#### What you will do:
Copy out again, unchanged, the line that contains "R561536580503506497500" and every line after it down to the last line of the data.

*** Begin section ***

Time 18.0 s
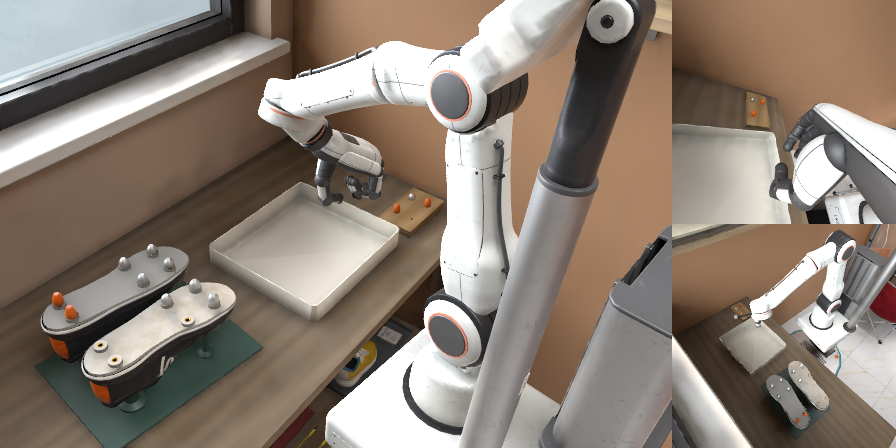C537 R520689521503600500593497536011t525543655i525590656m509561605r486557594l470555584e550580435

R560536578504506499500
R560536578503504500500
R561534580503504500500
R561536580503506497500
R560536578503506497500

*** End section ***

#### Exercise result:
R561536580503506497500
R560536578503506497500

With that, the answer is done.